487 Venetia

Discovery
- Discovered by: L. Carnera
- Discovery site: Heidelberg Obs.
- Discovery date: 9 July 1902

Designations
- Pronunciation: /vɪˈniːʃə/
- Named after: Veneto (Italian region)
- Alternative designations: 1902 JL
- Minor planet category: main-belt · (middle)

Orbital characteristics
- Epoch 16 February 2017 (JD 2457800.5)
- Uncertainty parameter 0
- Observation arc: 114.63 yr (41,868 days)
- Aphelion: 2.9063 AU
- Perihelion: 2.4333 AU
- Semi-major axis: 2.6698 AU
- Eccentricity: 0.0886
- Orbital period (sidereal): 4.36 yr (1,593 days)
- Mean anomaly: 8.3676°
- Mean motion: 0° 13^{m} 33.24^{s} / day
- Inclination: 10.245°
- Longitude of ascending node: 114.82°
- Argument of perihelion: 280.52°

Physical characteristics
- Dimensions: 59.046±0.458 km 63.15±1.3 km (IRAS:22) 65.562±0.795 km 66.13±0.84 km
- Synodic rotation period: 10.62±0.02 h 12.73 h 13.28 h 13.33170 h 13.34±0.01 h 13.34153 h 13.342±0.002 h 18 h (dated)
- Geometric albedo: 0.2284±0.0421 0.239±0.008 0.2457±0.011 (IRAS:22) 0.328±0.043
- Spectral type: B–V = 0.852 U–B = 0.424 Tholen = S · K · S
- Absolute magnitude (H): 8.14

= 487 Venetia =

Main-belt asteroid

487 Venetia, provisional designation , is a rare-type stony asteroid from the middle regions of the asteroid belt, approximately 63 kilometers in diameter. It was discovered on 9 July 1902, by Italian astronomer Luigi Carnera at Heidelberg Observatory in southwest Germany. It was later named for the Italian Veneto region where the city of Venice is located.
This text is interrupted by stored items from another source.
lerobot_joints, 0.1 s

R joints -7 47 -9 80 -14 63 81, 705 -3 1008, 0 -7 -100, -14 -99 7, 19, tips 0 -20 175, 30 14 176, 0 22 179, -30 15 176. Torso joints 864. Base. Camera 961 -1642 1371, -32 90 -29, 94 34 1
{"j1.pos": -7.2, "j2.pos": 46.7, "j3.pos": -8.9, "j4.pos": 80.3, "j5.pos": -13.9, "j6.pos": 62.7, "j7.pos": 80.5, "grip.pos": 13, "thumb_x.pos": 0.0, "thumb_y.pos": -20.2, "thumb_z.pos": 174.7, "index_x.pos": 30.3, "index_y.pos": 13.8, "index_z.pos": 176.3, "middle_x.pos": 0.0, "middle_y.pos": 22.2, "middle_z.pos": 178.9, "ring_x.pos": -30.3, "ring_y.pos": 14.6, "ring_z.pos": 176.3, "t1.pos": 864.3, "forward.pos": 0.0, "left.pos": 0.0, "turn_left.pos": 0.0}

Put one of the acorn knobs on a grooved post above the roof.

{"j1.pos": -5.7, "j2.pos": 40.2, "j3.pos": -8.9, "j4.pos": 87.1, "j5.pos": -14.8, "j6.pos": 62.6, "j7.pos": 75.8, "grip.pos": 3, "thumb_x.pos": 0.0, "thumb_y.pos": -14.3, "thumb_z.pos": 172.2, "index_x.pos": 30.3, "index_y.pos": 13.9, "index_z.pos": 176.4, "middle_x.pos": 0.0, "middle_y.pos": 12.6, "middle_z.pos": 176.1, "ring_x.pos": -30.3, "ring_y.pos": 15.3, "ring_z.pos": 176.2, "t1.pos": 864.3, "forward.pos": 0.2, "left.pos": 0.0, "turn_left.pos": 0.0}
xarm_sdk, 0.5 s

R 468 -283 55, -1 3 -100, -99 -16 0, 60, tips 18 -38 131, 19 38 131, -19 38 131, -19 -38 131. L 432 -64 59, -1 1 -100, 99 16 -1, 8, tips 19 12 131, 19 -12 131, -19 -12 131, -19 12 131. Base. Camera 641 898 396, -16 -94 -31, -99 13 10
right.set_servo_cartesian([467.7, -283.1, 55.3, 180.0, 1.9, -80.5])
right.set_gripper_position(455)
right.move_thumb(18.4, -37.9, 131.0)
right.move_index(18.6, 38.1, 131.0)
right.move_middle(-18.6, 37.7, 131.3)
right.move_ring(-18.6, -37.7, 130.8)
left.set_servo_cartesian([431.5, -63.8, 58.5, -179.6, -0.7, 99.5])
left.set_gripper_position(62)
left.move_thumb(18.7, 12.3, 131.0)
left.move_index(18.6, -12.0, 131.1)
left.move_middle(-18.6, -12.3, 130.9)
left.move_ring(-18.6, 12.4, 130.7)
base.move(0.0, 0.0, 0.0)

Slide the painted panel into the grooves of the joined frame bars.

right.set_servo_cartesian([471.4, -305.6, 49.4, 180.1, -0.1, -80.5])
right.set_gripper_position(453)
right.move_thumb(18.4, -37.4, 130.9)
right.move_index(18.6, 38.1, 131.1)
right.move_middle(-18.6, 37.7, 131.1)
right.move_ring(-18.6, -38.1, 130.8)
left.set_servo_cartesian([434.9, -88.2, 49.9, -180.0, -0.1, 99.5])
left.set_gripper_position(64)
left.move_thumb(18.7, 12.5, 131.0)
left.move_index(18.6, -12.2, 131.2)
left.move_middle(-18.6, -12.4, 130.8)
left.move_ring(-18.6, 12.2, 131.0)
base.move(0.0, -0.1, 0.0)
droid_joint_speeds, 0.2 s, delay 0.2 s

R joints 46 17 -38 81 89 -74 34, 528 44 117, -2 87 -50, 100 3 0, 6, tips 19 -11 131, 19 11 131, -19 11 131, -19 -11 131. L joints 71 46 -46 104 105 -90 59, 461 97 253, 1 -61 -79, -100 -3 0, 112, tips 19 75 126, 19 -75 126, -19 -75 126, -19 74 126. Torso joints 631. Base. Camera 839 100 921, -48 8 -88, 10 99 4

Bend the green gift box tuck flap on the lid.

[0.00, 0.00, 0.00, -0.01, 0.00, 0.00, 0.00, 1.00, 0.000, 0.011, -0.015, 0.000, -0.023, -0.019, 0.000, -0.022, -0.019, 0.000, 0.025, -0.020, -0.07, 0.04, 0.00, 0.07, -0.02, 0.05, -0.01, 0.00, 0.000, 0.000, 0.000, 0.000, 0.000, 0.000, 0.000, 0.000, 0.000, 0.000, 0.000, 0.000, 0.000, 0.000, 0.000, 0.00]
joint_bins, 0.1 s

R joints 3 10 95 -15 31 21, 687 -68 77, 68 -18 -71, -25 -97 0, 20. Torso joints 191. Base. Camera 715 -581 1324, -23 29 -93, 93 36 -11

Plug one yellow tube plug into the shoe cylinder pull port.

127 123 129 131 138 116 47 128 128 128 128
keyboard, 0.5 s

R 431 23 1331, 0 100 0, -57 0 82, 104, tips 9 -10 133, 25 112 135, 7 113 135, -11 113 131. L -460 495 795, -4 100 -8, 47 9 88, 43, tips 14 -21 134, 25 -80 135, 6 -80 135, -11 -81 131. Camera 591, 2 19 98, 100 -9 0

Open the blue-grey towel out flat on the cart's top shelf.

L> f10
== Orbit and classification ==

Venetia orbits the Sun in the middle main-belt at a distance of 2.4–2.9 AU once every 4 years and 4 months (1,593 days). Its orbit has an eccentricity of 0.09 and an inclination of 10° with respect to the ecliptic.
The body's observation arc begins in 1913, at the Collegio Romano Observatory (531) in Italy, approximately 17 months after its official discovery observation at Heidelberg.
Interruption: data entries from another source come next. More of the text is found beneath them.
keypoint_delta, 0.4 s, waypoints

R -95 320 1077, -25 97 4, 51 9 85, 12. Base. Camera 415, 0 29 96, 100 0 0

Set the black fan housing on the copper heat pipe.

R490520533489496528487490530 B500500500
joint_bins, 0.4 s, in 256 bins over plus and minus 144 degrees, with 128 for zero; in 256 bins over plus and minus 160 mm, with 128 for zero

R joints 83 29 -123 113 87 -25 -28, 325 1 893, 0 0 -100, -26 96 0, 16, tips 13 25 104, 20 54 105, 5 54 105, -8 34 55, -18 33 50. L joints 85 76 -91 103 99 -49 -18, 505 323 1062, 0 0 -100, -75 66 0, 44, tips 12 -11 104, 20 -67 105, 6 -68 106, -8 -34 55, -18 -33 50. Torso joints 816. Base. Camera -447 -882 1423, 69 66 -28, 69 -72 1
== Physical characteristics ==

On the taxonomic scheme, Venetia is a common, featureless S-type asteroid. More recently, polarimetric observations refined its classification to a rare K-type asteroid.

=== Rotation period ===

In March 2014, the so-far best rated rotational lightcurve was obtained by Italian astronomer Andrea Ferrero at the Bigmuskie Observatory (B88) in Mombercelli, Italy. It gave a well-defined rotation period of 13.34 hours with a brightness variation of 0.20 magnitude (U=3). The result supersedes previously measured periods of 10.62 to 18 hours.

=== Spin axis ===

In two separate studies, groups of German, Russian and Swedish astronomers also modeled Venetias lightcurve from various data sources in 2000 and 2002. They found two spin axes of (259.0°, −30.0°) and (268.0°, −24.0°) in ecliptic coordinates (λ, β), as well as a concurring rotation period of 13.33170 and 13.34153 hours, respectively (U=n.a.).

=== Diameter and albedo ===

According to the surveys carried out by the Infrared Astronomical Satellite IRAS, the Japanese Akari satellite, and NASA's Wide-field Infrared Survey Explorer with its subsequent NEOWISE mission, Venetia measures between 59.046 and 66.13 kilometers in diameter and its surface has an albedo between 0.228 and 0.328. The Collaborative Asteroid Lightcurve Link adopts the results obtained by IRAS, that is, an albedo of 0.2457 and a diameter of 63.15 kilometers with an absolute magnitude of 8.14.

== Naming ==

This minor planet was named for the region of Veneto with its capital and largest city Venice. The region is located in northeast Italy between the Po River and the Alps. Naming was proposed by Italian astronomer Elia Millosevich.

Naming citation was first mentioned in The Names of the Minor Planets by Paul Herget in 1955 (H 52) and amended by Lutz Schmadel for the Dictionary of Minor Planet Names based on a private communication with astronomer Piero Sicoli.